Un tel projet est sans issue. Le PQ n’a jamais été un parti social-démocrate. Les partis sociaux-démocrates ont été créés par les organisations ouvrières et populaires et sont demeurés organiquement liés à ces dernières jusqu’à tout récemment. Rien de tel au PQ, un parti issus de la fusion d’éléments des libéraux, de la droite nationaliste et de certains éléments issus des organisations syndicales et du RIN. Jamais les syndicats ou les organisations populaires n’ont été impliqués dans la fondation du PQ. Le PQ a souvent ressortit son « préjugé favorable aux travailleurs » mais jamais il n’a construit de liens réels avec les mouvements sociaux. Il n’a jamais été construit comme outil de résistance contre les pressions de l’oligarchie. Il a plutôt développé une expertise en manipulation des mouvements et des mobilisations, une capacité de récupération et de domestication des mouvements sociaux pour les encadrer et les ramener à l’intérieur du cadre « raisonnable » des politiques néolibérales.
Au lendemains de sa première élection, son premier geste fut de proclamer devant l’oligarchie américaine qu’il n’y avait rien à craindre du Québec, que la province ne deviendra pas un deuxième Cuba en Amérique. Il a domestiqué le mouvement de libération nationale qui s’exprimait dans la rue autant que sur la scène électorale et la convertit en démarche « raisonnable » à l’intérieur de laquelle la population est confinée à un rôle de spectateur appelé à voter lorsque le parti le décide. Le reste est bien connu. L’offensive anti-syndicale des années 80, l’appui à l’accord de libre -échange nord-américain, puis le déficit zéro de Lucien Bouchard et la gestion néolibérale décomplexée des gouvernements Landry, Boisclair et consort. Non, rien de nouveau avec le présent gouvernement. L’auteur s’attriste des reniements du gouvernement péquiste de Pauline Marois mais rien dans le passé du PQ n’indique que celui-ci suivrait une direction différentes de ces prédécesseurs.
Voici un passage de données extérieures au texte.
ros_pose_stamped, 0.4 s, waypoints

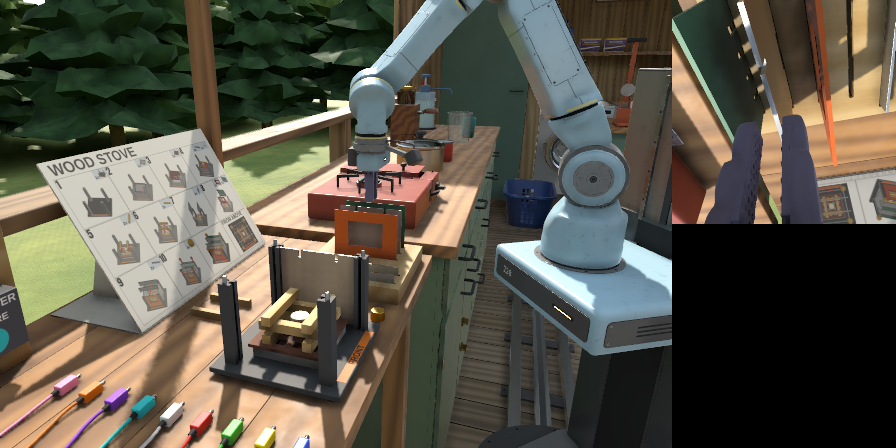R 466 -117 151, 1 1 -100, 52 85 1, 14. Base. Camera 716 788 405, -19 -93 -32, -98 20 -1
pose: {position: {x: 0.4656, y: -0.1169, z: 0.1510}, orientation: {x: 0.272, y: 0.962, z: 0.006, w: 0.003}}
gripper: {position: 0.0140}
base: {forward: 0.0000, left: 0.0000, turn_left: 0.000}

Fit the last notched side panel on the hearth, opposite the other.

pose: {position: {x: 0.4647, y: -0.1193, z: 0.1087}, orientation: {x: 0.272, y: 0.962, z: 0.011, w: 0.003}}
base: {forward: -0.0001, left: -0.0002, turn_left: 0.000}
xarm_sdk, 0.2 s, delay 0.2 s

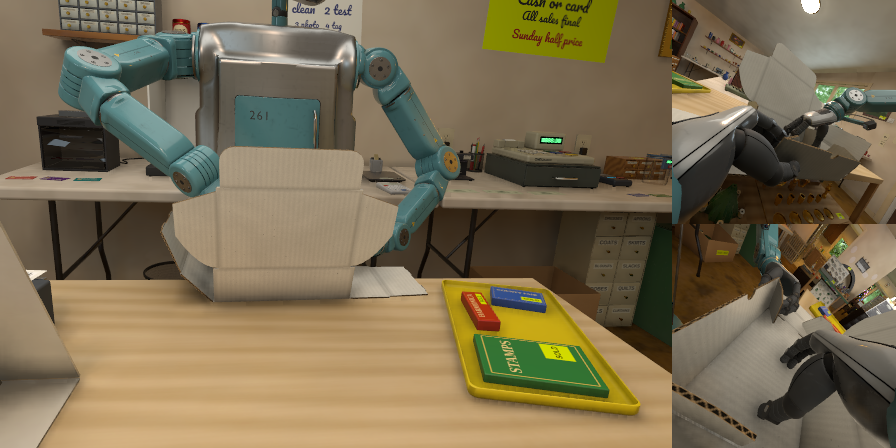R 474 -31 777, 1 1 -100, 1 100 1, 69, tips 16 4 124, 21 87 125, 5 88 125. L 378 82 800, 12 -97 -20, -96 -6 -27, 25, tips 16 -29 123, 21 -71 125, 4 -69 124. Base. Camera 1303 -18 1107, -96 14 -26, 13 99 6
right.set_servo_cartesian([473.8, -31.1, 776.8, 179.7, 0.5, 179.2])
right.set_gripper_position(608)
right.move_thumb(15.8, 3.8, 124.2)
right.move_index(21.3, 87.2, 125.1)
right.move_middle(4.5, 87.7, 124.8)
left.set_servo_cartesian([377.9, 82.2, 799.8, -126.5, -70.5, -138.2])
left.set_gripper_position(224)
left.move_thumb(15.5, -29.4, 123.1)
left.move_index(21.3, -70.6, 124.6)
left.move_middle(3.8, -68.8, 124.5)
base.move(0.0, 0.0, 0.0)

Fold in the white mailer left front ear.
Il serait temps pour des militantes et militants comme M. Porlier qui espère ce qui n’adviendra pas d’entreprendre la construction d’un nouveau véhicule pour les luttes syndicales et populaires. À force de se cogner le nez sur les murs péquiste, on contribue au cynisme ambiant et aux espoirs déçus. Malgré ces commentaires qui peuvent apparaître négatifs, il s’agit d’une lecture intéressante pour qui veut connaître le récit du développement de la plus importante société d’État du Québec et de l’importance de la conserver et de la développer tout en résistant aux tentatives de la droite et de l’oligarchie de la privatiser ou de la soumettre aux ditkats des accords de libre-échange. Pour y parvenir, l’auteur vise juste en soulignant l’importance d’un renouveau syndical qui place la démocratie et la mobilisation au centre de ses stratégies.
Réjean Porlier, Pilleurs d’héritage : confessions douces et amères d’un Hydro-Québécois, M éditeur, 2013, 184 p.